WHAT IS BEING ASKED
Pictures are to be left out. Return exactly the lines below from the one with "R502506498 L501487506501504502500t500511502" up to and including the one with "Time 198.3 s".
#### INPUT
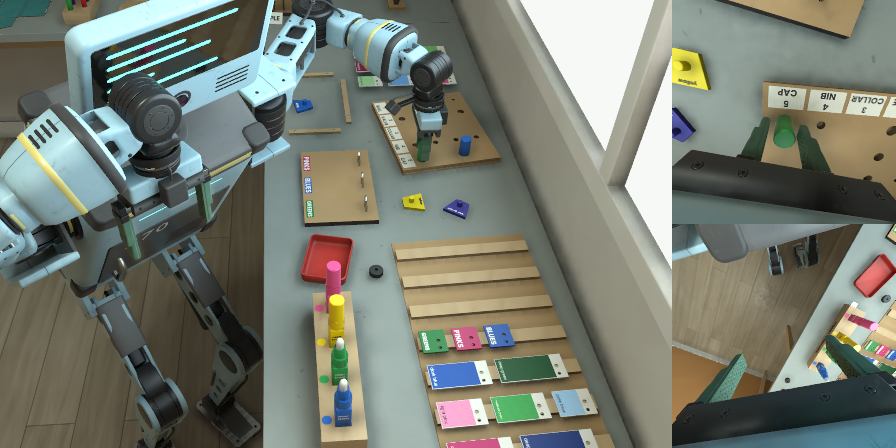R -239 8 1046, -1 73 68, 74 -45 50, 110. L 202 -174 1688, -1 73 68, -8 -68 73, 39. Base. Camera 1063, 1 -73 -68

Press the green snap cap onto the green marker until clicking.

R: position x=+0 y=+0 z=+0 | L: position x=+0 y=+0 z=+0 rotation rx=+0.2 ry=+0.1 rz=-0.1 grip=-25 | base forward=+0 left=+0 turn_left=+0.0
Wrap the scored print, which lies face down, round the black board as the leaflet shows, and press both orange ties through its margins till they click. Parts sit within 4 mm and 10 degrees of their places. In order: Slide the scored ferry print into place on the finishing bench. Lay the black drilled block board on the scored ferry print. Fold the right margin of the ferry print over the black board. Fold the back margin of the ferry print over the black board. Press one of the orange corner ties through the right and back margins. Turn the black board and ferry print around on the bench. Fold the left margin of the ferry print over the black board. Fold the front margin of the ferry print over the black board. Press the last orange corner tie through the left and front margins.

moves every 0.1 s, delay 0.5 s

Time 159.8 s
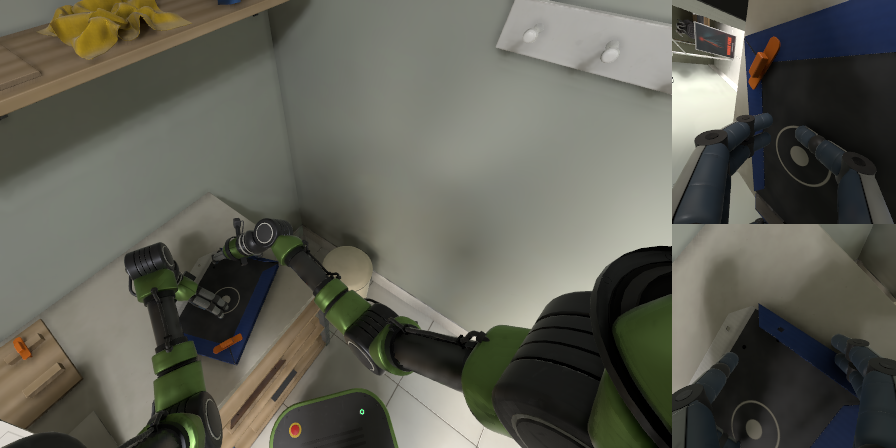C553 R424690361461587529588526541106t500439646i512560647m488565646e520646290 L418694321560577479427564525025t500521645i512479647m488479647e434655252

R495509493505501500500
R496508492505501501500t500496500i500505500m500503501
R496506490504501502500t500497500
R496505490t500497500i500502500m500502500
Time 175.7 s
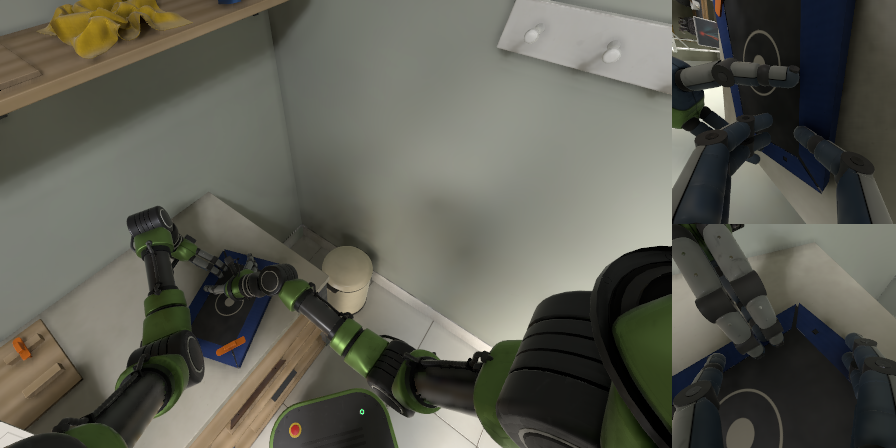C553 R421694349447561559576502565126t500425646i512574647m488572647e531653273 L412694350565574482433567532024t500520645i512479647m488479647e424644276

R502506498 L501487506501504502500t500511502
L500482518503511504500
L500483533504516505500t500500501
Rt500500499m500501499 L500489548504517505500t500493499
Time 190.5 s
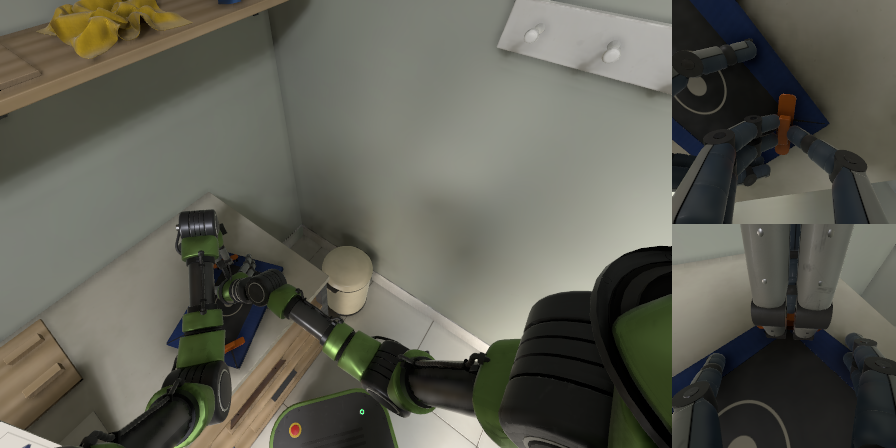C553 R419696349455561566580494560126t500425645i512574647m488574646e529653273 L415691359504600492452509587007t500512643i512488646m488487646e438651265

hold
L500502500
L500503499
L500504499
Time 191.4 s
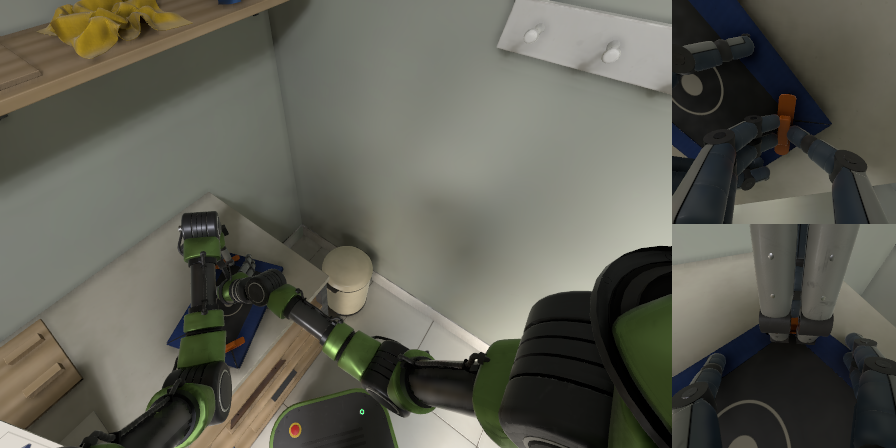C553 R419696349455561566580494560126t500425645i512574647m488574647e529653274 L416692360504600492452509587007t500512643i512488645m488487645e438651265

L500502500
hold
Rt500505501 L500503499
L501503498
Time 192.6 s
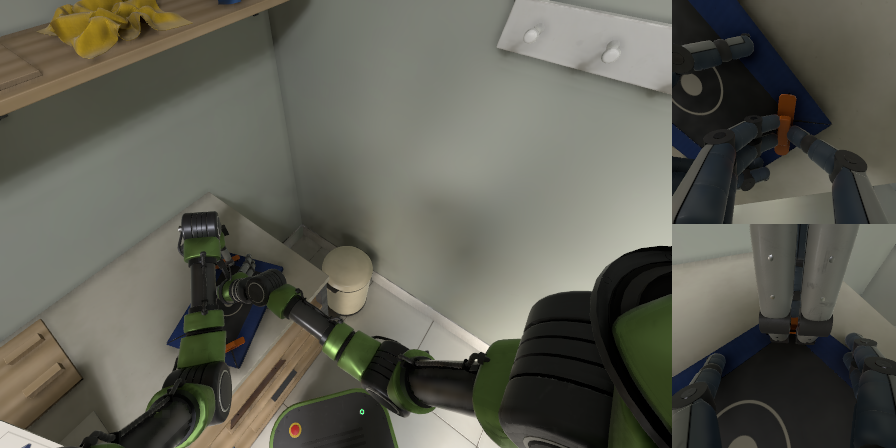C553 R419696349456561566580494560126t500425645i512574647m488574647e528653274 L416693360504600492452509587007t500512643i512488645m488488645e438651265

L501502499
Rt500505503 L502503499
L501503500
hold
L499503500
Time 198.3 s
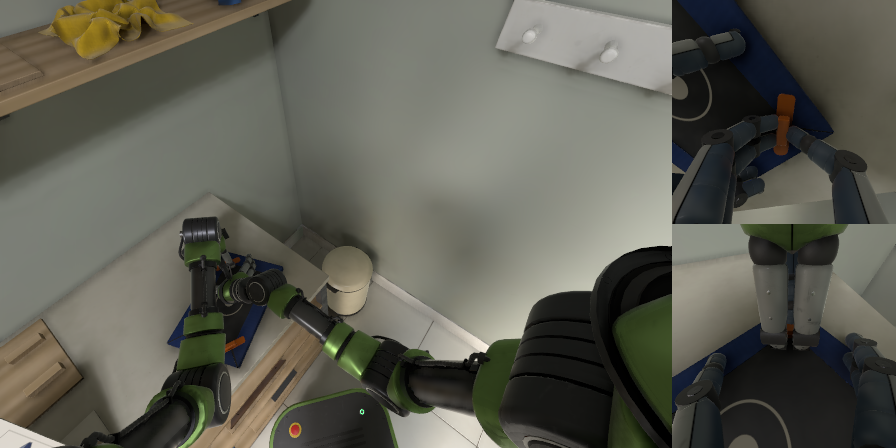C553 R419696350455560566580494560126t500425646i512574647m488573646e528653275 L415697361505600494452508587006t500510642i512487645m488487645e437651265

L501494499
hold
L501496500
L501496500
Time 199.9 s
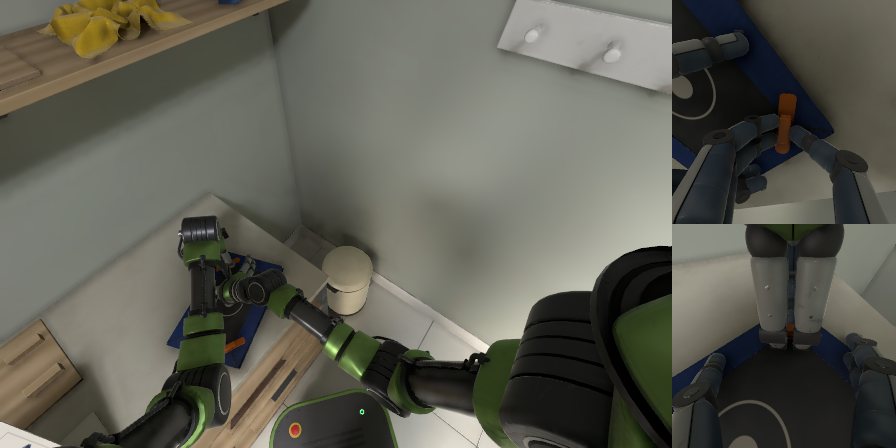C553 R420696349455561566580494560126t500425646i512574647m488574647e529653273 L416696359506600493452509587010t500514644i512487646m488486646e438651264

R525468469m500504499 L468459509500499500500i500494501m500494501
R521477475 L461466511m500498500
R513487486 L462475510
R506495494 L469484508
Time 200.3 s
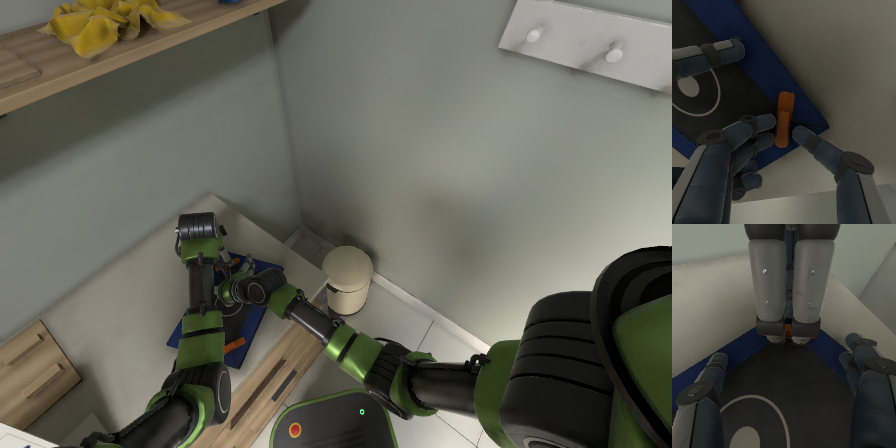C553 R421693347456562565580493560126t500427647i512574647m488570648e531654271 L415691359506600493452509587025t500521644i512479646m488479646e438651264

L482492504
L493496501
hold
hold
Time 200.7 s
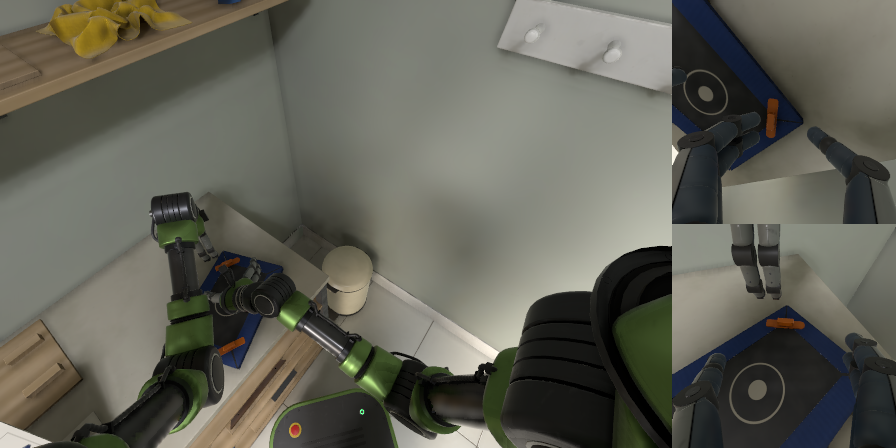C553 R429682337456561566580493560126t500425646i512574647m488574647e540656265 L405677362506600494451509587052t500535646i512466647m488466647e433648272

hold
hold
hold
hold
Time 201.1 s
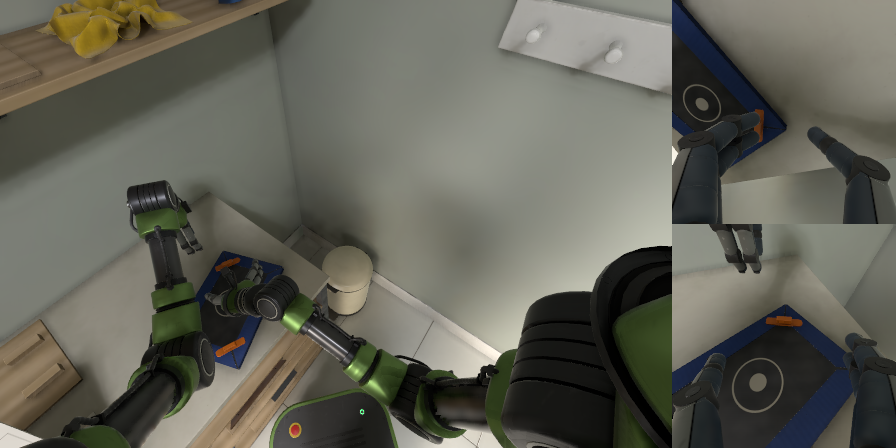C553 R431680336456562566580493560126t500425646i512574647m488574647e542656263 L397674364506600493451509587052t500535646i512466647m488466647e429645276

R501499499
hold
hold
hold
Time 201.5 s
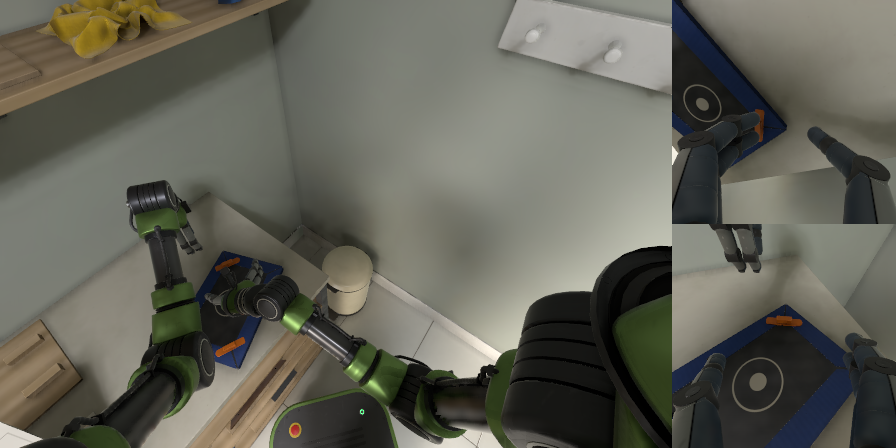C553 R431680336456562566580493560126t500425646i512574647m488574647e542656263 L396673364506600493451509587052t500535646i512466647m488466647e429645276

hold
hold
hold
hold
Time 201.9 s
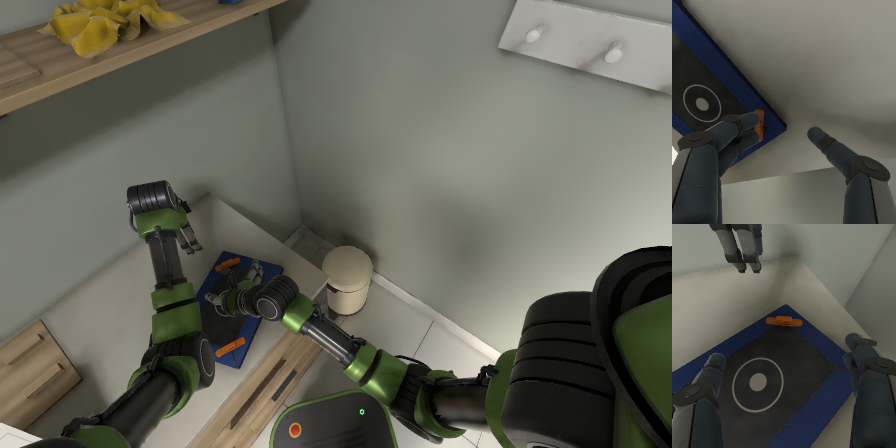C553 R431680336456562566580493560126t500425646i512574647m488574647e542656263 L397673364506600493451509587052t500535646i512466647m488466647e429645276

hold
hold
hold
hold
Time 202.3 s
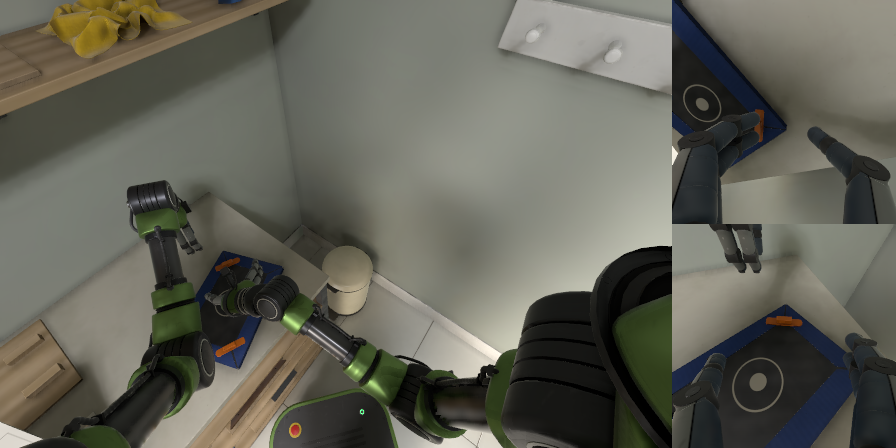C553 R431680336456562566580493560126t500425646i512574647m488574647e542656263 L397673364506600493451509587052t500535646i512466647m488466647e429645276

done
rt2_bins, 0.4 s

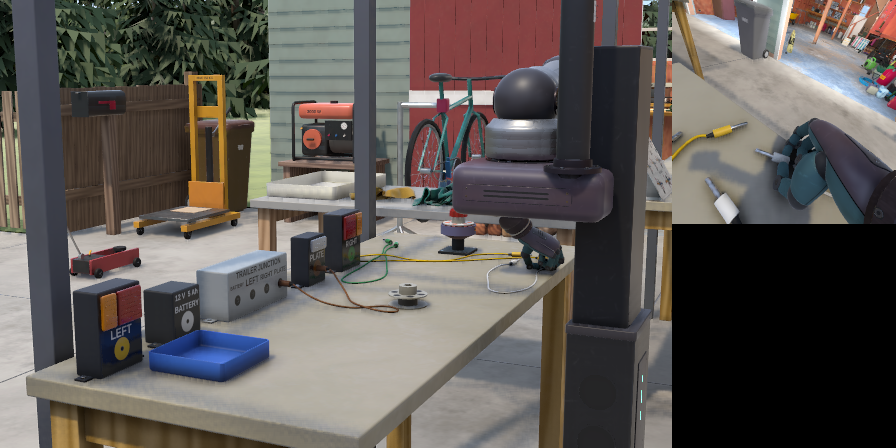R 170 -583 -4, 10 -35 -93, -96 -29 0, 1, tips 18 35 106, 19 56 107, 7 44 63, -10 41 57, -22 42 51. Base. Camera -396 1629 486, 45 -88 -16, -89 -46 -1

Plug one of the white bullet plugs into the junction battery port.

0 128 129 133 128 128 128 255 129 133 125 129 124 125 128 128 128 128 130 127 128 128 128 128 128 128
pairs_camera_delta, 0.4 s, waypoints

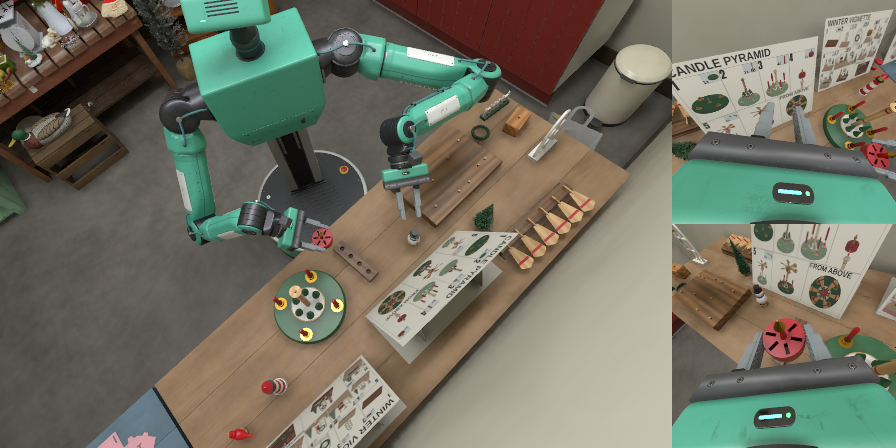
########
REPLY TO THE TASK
R502506498 L501487506501504502500t500511502
L500482518503511504500
L500483533504516505500t500500501
Rt500500499m500501499 L500489548504517505500t500493499
Time 190.5 s
C553 R419696349455561566580494560126t500425645i512574647m488574646e529653273 L415691359504600492452509587007t500512643i512488646m488487646e438651265

hold
L500502500
L500503499
L500504499
Time 191.4 s
C553 R419696349455561566580494560126t500425645i512574647m488574647e529653274 L416692360504600492452509587007t500512643i512488645m488487645e438651265

L500502500
hold
Rt500505501 L500503499
L501503498
Time 192.6 s
C553 R419696349456561566580494560126t500425645i512574647m488574647e528653274 L416693360504600492452509587007t500512643i512488645m488488645e438651265

L501502499
Rt500505503 L502503499
L501503500
hold
L499503500
Time 198.3 s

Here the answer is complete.